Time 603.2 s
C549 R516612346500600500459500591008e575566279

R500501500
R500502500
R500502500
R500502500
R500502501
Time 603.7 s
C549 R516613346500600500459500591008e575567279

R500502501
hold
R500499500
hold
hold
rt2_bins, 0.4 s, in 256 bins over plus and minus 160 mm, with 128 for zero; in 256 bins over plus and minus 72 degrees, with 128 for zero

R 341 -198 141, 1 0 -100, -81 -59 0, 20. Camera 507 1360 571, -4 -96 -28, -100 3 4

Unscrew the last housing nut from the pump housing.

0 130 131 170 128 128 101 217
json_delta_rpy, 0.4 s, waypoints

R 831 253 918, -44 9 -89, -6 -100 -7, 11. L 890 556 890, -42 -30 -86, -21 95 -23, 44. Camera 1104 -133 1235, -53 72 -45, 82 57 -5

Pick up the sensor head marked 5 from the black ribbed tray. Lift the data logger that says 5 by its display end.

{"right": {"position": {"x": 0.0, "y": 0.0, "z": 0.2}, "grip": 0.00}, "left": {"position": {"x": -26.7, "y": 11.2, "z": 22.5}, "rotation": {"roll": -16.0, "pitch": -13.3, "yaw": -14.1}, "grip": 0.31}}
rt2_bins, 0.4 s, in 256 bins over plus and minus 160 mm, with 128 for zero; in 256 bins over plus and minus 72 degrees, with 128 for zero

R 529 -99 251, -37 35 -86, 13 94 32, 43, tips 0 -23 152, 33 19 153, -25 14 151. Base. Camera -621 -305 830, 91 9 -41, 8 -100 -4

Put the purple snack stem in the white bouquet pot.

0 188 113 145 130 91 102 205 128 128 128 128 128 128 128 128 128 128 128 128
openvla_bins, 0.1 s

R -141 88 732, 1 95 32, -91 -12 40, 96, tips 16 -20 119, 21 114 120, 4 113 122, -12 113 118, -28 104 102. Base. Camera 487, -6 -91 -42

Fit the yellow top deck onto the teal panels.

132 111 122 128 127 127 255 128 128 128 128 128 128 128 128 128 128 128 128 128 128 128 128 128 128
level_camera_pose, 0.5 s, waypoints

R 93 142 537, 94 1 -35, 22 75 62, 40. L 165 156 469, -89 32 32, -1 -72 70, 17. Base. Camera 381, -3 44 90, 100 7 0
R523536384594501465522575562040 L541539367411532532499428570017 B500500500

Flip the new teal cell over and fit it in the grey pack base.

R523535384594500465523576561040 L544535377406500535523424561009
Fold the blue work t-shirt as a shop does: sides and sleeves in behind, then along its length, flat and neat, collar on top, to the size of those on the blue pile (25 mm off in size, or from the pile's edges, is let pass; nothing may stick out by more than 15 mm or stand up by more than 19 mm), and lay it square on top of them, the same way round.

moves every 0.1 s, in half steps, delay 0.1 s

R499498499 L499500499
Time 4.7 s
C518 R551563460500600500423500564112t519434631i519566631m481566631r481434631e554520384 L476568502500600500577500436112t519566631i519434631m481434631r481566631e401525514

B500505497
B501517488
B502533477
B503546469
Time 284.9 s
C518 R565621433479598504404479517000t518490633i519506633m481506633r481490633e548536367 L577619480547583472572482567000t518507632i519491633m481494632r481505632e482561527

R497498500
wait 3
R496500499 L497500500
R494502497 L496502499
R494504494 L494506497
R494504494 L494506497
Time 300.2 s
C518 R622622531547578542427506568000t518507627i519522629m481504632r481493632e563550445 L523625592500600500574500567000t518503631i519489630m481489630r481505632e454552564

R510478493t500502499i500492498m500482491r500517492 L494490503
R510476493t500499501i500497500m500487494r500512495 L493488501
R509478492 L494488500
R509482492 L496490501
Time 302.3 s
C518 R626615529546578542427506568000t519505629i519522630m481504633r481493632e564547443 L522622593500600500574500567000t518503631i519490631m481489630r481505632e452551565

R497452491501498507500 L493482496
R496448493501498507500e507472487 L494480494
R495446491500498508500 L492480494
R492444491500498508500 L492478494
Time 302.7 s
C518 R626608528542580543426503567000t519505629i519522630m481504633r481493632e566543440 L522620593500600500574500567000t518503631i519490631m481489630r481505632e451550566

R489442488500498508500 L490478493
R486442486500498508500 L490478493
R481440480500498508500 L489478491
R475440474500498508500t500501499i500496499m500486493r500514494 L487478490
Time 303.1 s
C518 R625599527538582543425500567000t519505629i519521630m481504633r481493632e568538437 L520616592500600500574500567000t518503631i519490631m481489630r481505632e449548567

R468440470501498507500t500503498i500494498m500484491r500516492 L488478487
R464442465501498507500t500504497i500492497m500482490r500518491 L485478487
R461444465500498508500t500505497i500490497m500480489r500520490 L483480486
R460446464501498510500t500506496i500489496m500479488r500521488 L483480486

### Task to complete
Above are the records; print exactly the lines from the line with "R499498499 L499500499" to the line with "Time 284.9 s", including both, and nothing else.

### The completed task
R499498499 L499500499
Time 4.7 s
C518 R551563460500600500423500564112t519434631i519566631m481566631r481434631e554520384 L476568502500600500577500436112t519566631i519434631m481434631r481566631e401525514

B500505497
B501517488
B502533477
B503546469
Time 284.9 s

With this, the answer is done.